I am locking to invest in a 2 bay NAS a Synology. now to the HDD. I now that the best is a NAS drive but what would you recommend
I heard the 4TB ones had "issues", so I'm slowly replacing my 3's with 6's as funds allow. ( 2 down, 14 to go! )
I've got three WD 4TB Red's and they've been fine for me. One is sat in a Synology NAS at the moment. I had a couple 2TB Greens in a NAS for a while and they were fine. I think the Seagate NAS drives are cheaper than WD so worth a look.
Hi @Sky_wolf! I have 4x2TB WD Red drives in my NAS, so I'd suggest them as well. As for the NAS drives, I absolutely agree with you - they are the best option for NAS devices because of their firmware. They are optimized to use less power, cause less vibration and a specific build-in feature called TLER, which stops the hard drive from entering into a deep recovery cycle. For instance, a desktop drive will try, try and try again to get your data back if a sector's not reading properly and this will result in timeouts, etc. A NAS not be dropped from a RAID array since it will enter in deep recovery cycle to attempt to repair the error, recover the data from the problematic area, and then reallocate a dedicated area to replace the problematic area. Hope this helps and have awesome Holidays!
I have a deep, deep dislike of WD hard drives in general, but especially their more targeted drives. I've seen so, so many Reds fail and take all the data with them. It's similar with Seagate HDDs, though they seem to have got better recently. I'd personally recommend Toshiba drives. After seeing hundreds of them go past, their failure rate is much lower.

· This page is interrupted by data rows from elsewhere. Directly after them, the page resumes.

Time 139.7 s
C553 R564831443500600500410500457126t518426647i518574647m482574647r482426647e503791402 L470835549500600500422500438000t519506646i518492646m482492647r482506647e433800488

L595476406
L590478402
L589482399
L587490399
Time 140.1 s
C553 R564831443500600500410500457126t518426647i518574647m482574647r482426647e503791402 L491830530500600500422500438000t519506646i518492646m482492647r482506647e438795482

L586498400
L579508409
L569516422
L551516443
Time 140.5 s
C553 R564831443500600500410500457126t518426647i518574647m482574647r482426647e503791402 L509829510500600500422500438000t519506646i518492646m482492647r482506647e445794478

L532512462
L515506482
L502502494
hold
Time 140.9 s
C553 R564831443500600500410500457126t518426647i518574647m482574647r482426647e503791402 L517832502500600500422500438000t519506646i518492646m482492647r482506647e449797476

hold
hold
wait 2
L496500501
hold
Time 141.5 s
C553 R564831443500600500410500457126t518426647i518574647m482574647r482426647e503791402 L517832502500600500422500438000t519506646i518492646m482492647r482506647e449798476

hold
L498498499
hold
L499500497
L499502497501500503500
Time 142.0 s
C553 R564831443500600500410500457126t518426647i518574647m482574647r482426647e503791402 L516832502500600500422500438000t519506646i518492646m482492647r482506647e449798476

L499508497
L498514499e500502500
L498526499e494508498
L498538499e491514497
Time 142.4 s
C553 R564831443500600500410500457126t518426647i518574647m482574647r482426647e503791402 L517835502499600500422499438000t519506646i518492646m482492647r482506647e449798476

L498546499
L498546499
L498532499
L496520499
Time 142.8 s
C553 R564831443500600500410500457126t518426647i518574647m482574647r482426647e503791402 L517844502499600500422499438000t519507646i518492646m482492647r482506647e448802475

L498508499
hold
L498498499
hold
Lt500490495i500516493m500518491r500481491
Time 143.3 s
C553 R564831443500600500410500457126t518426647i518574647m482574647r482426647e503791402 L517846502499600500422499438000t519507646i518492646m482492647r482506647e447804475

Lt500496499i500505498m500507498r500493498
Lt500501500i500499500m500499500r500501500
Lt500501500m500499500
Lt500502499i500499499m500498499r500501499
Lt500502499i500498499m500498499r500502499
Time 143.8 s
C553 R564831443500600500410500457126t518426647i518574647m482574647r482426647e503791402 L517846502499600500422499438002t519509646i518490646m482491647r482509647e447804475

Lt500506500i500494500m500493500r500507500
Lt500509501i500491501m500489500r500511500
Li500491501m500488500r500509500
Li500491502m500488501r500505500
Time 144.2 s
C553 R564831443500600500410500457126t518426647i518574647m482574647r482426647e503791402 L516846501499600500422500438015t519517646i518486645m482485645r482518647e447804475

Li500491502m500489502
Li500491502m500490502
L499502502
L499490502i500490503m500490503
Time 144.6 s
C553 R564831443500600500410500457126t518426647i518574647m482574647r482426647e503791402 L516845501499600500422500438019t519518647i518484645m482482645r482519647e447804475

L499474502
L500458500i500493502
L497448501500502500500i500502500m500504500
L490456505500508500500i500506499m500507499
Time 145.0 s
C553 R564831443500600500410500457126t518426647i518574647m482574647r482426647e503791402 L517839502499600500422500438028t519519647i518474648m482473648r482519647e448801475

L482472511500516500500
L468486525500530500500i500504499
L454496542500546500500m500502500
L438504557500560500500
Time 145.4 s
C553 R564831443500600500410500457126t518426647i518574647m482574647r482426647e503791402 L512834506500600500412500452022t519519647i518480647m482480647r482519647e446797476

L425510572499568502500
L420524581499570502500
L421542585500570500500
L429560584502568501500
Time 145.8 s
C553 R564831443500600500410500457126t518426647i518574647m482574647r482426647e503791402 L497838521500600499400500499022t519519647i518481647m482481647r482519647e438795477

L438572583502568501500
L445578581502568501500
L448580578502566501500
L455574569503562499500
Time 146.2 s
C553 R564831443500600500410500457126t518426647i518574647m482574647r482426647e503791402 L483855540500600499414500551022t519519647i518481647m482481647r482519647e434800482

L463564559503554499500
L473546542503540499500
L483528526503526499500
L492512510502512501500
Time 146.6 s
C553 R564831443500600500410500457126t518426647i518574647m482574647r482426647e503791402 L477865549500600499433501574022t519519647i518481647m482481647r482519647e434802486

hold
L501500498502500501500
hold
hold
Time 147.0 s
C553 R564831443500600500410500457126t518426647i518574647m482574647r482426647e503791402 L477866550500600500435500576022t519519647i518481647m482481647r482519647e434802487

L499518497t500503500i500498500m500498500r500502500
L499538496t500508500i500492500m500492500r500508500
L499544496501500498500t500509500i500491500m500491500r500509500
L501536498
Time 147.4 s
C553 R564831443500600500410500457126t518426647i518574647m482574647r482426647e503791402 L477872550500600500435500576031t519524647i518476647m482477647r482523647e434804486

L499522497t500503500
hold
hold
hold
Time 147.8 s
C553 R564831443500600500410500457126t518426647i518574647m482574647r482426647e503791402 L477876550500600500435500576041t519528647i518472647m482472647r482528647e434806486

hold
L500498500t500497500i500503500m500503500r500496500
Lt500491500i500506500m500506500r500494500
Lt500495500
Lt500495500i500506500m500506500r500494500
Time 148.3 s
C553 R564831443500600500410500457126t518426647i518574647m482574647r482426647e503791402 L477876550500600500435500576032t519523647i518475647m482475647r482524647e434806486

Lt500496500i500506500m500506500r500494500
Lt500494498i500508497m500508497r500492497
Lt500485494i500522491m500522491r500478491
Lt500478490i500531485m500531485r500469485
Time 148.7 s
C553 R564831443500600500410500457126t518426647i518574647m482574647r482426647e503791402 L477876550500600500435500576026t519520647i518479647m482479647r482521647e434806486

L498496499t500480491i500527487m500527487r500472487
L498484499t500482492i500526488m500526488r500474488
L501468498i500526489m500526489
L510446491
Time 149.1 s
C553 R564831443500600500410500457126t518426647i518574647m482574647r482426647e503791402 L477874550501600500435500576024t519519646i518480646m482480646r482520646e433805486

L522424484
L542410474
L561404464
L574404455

Man who works for Western Digital in recommends Western Digital products shock! Film at 11! I'll just chime in here with my usual recommendation of splitting your NAS between models at worst and manufacturers at best. There have been cases in the past of manufacturing or firmware faults which take drives out in bulk; I was still a sysadmin when a bunch of Seagate drives were found to have a firmware bug which completely killed the drives when they hit X number of power-on hours. Lots of very angry people with RAID arrays that were now completely empty 'cos the drives all failed at once. Not a happy time. Split your NAS between manufacturers: get one WD and one Toshiba, or whichever brands you like. Also, make sure you've got a tested backup plan in place: 'cos (say it with me, now) RAID is not a backup.